Authoritarians rule by taking away the future and replacing it with fantasy. They drain citizens of hope and a sense of direction. They want the headlines rolling through the streets of your mind, perpetuating feelings of helplessness and uncertainty. They require dependence and praise. They want “truth” to be a command. If we can’t accurately discuss the good and bad of the past, we lose our references. Reality becomes malleable. If we can’t imagine a better future, how can we build one?
So what are we to do? It could be putting your body on the line if it comes to that. But for now, speak up even when daily life feels normal despite knowing it’s not for people who may not look like you or have your income. If it feels cliché, don’t let that stop you. Now’s not the time to lose momentum. This administration has three years left. It ain’t over. Give your money to companies that refuse to bend to the state. Patiently talk with family who disagree or may not be politically engaged. Run for local office. Read. Vote. I’ll be facing it with my pen (well, ok, keyboard) in hand and a stack of books by my side. You can too. And never forget, there’s strength in simply letting others know they’re not alone. Meet your friends in person. Have dinner. Be sure to pass the bread. Give them hugs, take that group photo, and never hesitate to raise your glass to love.
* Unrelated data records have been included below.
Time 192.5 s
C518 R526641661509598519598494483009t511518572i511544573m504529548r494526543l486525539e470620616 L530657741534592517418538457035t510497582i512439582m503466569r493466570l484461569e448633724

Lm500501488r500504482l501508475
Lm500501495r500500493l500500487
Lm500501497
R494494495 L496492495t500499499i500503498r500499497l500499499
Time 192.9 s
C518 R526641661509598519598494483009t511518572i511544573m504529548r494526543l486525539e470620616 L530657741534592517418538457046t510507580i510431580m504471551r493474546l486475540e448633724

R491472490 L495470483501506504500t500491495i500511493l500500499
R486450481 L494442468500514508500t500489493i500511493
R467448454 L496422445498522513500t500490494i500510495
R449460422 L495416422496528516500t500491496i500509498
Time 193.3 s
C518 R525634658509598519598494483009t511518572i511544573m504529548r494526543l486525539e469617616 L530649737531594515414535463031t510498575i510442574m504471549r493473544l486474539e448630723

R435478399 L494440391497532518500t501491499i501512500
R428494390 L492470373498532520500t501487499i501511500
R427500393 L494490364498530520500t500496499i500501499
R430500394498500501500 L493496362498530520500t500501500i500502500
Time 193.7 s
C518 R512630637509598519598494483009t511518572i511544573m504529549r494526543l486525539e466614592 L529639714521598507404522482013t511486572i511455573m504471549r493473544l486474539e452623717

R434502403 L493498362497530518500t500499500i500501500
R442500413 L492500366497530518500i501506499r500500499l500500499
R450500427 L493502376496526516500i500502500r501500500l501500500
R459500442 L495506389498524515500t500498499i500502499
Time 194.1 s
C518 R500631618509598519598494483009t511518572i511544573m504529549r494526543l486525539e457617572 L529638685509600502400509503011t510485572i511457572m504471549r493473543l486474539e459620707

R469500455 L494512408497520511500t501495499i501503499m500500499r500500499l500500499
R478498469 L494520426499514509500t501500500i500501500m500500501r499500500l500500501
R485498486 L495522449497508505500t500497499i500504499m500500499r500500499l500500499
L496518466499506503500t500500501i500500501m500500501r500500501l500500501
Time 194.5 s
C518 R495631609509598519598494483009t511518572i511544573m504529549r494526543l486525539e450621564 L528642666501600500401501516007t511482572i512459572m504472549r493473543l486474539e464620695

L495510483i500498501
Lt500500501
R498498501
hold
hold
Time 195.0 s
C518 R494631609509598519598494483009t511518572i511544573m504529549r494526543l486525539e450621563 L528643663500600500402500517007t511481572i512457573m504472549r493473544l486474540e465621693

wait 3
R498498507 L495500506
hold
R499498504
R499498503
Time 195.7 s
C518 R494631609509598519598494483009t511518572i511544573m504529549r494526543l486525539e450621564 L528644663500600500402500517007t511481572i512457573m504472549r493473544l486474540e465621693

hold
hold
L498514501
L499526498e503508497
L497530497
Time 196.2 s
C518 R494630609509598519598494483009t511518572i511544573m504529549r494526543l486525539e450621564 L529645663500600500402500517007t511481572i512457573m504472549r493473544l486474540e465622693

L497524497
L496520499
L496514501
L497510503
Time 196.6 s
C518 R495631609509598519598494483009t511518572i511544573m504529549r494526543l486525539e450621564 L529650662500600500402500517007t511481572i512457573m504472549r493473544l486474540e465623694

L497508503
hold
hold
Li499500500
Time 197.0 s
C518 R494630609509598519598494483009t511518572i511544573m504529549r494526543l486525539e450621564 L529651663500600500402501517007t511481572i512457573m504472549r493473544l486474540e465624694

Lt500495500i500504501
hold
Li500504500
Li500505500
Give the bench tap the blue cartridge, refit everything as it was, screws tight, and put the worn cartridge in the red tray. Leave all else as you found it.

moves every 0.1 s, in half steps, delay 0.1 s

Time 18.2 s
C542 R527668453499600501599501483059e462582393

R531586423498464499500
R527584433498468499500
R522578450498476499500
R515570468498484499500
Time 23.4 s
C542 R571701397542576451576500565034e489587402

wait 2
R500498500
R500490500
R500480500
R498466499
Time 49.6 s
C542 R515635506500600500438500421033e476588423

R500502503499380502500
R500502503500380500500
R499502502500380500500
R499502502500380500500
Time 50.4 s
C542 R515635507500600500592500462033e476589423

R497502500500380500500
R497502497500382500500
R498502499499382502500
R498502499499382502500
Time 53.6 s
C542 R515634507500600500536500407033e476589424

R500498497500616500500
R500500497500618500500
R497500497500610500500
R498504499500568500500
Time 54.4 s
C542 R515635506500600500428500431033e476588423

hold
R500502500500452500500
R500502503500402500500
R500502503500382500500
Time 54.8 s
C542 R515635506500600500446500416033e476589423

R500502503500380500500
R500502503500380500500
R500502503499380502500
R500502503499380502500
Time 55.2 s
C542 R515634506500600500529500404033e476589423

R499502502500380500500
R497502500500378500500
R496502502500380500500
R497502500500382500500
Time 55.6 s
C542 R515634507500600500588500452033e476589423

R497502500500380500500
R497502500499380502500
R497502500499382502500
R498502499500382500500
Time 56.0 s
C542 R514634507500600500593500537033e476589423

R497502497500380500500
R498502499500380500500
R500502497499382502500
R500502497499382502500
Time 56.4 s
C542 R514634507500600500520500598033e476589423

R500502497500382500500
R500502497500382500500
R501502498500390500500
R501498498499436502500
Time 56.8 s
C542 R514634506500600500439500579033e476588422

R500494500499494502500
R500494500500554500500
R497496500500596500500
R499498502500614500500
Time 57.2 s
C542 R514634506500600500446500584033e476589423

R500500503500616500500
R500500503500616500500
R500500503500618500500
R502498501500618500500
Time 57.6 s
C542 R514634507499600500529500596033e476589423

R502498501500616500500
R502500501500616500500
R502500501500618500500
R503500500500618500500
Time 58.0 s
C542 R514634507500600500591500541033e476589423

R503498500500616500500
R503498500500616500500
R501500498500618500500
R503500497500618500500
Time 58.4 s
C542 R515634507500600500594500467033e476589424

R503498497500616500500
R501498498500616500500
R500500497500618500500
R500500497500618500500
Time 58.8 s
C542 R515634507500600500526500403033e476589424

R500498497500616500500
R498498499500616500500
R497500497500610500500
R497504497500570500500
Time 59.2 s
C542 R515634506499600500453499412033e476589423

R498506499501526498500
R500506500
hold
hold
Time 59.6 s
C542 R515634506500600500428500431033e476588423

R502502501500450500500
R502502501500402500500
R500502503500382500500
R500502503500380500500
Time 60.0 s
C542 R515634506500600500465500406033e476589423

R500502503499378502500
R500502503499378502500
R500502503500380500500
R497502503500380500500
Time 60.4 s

"Throughout history, most governments have been autocratic. There are currently between 65 and 81 autocratic countries. The number is rising. This trend doesn’t always make the news when it lacks the media appeal of violence. Most modern constitutional democracies don’t transition to autocracy through tanks and troops; they do so through lawyers and legislation."
Swinging for the fences here. Nice work, Deric.
Good work here Deric. I look forward to reading more.
One thing that concerns me is that, though there is great information out there, everything from HCR to people like you, I don't know how we reach people who don't have an upper education. Hell, even an 8th grade education. On a daily basis I feel like I'm preaching to the choir, on SM anyway. I DO talk to strangers regularly, but I'm not exactly hanging out with maga. How do we reach those people? I sometimes think HCR needs to do a Cliff notes version of her writing!